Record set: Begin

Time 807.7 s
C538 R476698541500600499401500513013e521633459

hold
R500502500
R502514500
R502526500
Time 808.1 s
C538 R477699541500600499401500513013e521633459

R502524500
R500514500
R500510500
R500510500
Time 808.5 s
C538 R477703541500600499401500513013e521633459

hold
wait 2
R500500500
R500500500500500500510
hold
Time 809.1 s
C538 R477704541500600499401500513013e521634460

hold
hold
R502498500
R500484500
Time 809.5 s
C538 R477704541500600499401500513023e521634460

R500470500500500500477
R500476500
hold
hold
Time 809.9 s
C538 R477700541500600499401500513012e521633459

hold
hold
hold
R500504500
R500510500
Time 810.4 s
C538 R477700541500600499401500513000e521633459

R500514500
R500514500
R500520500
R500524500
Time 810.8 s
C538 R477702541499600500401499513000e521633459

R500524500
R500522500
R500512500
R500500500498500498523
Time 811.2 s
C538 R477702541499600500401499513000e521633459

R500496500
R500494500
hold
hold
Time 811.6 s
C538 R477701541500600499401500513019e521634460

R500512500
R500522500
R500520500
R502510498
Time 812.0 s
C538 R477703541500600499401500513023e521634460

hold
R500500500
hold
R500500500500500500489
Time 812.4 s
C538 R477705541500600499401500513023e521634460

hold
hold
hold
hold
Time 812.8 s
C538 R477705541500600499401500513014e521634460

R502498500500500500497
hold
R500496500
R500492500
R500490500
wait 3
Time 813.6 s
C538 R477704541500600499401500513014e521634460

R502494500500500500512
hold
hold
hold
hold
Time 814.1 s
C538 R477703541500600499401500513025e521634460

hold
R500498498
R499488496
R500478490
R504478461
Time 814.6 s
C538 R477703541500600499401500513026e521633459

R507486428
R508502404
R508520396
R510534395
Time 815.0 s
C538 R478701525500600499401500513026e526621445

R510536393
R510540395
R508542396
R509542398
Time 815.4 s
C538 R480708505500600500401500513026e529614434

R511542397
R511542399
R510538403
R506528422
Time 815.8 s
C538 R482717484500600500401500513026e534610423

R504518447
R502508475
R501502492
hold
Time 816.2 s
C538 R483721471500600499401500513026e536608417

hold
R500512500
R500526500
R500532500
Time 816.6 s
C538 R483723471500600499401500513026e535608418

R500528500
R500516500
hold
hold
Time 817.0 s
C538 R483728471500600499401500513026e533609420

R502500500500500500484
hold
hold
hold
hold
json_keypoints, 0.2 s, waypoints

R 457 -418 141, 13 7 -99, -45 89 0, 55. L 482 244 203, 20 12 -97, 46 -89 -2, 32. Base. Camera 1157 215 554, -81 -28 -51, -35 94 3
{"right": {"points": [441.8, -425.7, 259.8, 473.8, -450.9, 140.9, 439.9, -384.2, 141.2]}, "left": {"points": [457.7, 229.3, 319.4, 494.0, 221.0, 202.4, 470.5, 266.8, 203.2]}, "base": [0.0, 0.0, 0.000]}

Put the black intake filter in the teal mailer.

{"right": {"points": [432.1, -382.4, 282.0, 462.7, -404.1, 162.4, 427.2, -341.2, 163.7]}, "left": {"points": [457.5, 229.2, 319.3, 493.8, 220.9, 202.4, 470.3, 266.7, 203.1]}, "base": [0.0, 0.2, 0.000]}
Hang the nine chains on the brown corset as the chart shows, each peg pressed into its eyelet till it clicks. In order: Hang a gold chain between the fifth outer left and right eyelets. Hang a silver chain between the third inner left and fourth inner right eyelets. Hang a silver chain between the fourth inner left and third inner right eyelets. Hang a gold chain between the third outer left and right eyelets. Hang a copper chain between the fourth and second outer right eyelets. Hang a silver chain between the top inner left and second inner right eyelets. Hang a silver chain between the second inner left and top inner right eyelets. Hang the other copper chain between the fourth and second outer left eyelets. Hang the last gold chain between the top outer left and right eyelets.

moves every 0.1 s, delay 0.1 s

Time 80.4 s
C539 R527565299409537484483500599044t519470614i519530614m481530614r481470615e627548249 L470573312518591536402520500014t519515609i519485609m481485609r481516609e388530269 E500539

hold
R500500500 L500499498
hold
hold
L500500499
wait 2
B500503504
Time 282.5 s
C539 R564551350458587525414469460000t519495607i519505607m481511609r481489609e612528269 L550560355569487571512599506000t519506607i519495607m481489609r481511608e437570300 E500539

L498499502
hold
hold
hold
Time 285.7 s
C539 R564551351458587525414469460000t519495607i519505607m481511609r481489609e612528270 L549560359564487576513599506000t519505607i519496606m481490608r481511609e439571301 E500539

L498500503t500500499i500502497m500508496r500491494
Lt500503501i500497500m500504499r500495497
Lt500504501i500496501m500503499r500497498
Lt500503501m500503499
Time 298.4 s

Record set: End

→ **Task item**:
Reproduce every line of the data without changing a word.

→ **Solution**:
Time 807.7 s
C538 R476698541500600499401500513013e521633459

hold
R500502500
R502514500
R502526500
Time 808.1 s
C538 R477699541500600499401500513013e521633459

R502524500
R500514500
R500510500
R500510500
Time 808.5 s
C538 R477703541500600499401500513013e521633459

hold
wait 2
R500500500
R500500500500500500510
hold
Time 809.1 s
C538 R477704541500600499401500513013e521634460

hold
hold
R502498500
R500484500
Time 809.5 s
C538 R477704541500600499401500513023e521634460

R500470500500500500477
R500476500
hold
hold
Time 809.9 s
C538 R477700541500600499401500513012e521633459

hold
hold
hold
R500504500
R500510500
Time 810.4 s
C538 R477700541500600499401500513000e521633459

R500514500
R500514500
R500520500
R500524500
Time 810.8 s
C538 R477702541499600500401499513000e521633459

R500524500
R500522500
R500512500
R500500500498500498523
Time 811.2 s
C538 R477702541499600500401499513000e521633459

R500496500
R500494500
hold
hold
Time 811.6 s
C538 R477701541500600499401500513019e521634460

R500512500
R500522500
R500520500
R502510498
Time 812.0 s
C538 R477703541500600499401500513023e521634460

hold
R500500500
hold
R500500500500500500489
Time 812.4 s
C538 R477705541500600499401500513023e521634460

hold
hold
hold
hold
Time 812.8 s
C538 R477705541500600499401500513014e521634460

R502498500500500500497
hold
R500496500
R500492500
R500490500
wait 3
Time 813.6 s
C538 R477704541500600499401500513014e521634460

R502494500500500500512
hold
hold
hold
hold
Time 814.1 s
C538 R477703541500600499401500513025e521634460

hold
R500498498
R499488496
R500478490
R504478461
Time 814.6 s
C538 R477703541500600499401500513026e521633459

R507486428
R508502404
R508520396
R510534395
Time 815.0 s
C538 R478701525500600499401500513026e526621445

R510536393
R510540395
R508542396
R509542398
Time 815.4 s
C538 R480708505500600500401500513026e529614434

R511542397
R511542399
R510538403
R506528422
Time 815.8 s
C538 R482717484500600500401500513026e534610423

R504518447
R502508475
R501502492
hold
Time 816.2 s
C538 R483721471500600499401500513026e536608417

hold
R500512500
R500526500
R500532500
Time 816.6 s
C538 R483723471500600499401500513026e535608418

R500528500
R500516500
hold
hold
Time 817.0 s
C538 R483728471500600499401500513026e533609420

R502500500500500500484
hold
hold
hold
hold
json_keypoints, 0.2 s, waypoints

R 457 -418 141, 13 7 -99, -45 89 0, 55. L 482 244 203, 20 12 -97, 46 -89 -2, 32. Base. Camera 1157 215 554, -81 -28 -51, -35 94 3
{"right": {"points": [441.8, -425.7, 259.8, 473.8, -450.9, 140.9, 439.9, -384.2, 141.2]}, "left": {"points": [457.7, 229.3, 319.4, 494.0, 221.0, 202.4, 470.5, 266.8, 203.2]}, "base": [0.0, 0.0, 0.000]}

Put the black intake filter in the teal mailer.

{"right": {"points": [432.1, -382.4, 282.0, 462.7, -404.1, 162.4, 427.2, -341.2, 163.7]}, "left": {"points": [457.5, 229.2, 319.3, 493.8, 220.9, 202.4, 470.3, 266.7, 203.1]}, "base": [0.0, 0.2, 0.000]}
Hang the nine chains on the brown corset as the chart shows, each peg pressed into its eyelet till it clicks. In order: Hang a gold chain between the fifth outer left and right eyelets. Hang a silver chain between the third inner left and fourth inner right eyelets. Hang a silver chain between the fourth inner left and third inner right eyelets. Hang a gold chain between the third outer left and right eyelets. Hang a copper chain between the fourth and second outer right eyelets. Hang a silver chain between the top inner left and second inner right eyelets. Hang a silver chain between the second inner left and top inner right eyelets. Hang the other copper chain between the fourth and second outer left eyelets. Hang the last gold chain between the top outer left and right eyelets.

moves every 0.1 s, delay 0.1 s

Time 80.4 s
C539 R527565299409537484483500599044t519470614i519530614m481530614r481470615e627548249 L470573312518591536402520500014t519515609i519485609m481485609r481516609e388530269 E500539

hold
R500500500 L500499498
hold
hold
L500500499
wait 2
B500503504
Time 282.5 s
C539 R564551350458587525414469460000t519495607i519505607m481511609r481489609e612528269 L550560355569487571512599506000t519506607i519495607m481489609r481511608e437570300 E500539

L498499502
hold
hold
hold
Time 285.7 s
C539 R564551351458587525414469460000t519495607i519505607m481511609r481489609e612528270 L549560359564487576513599506000t519505607i519496606m481490608r481511609e439571301 E500539

L498500503t500500499i500502497m500508496r500491494
Lt500503501i500497500m500504499r500495497
Lt500504501i500496501m500503499r500497498
Lt500503501m500503499
Time 298.4 s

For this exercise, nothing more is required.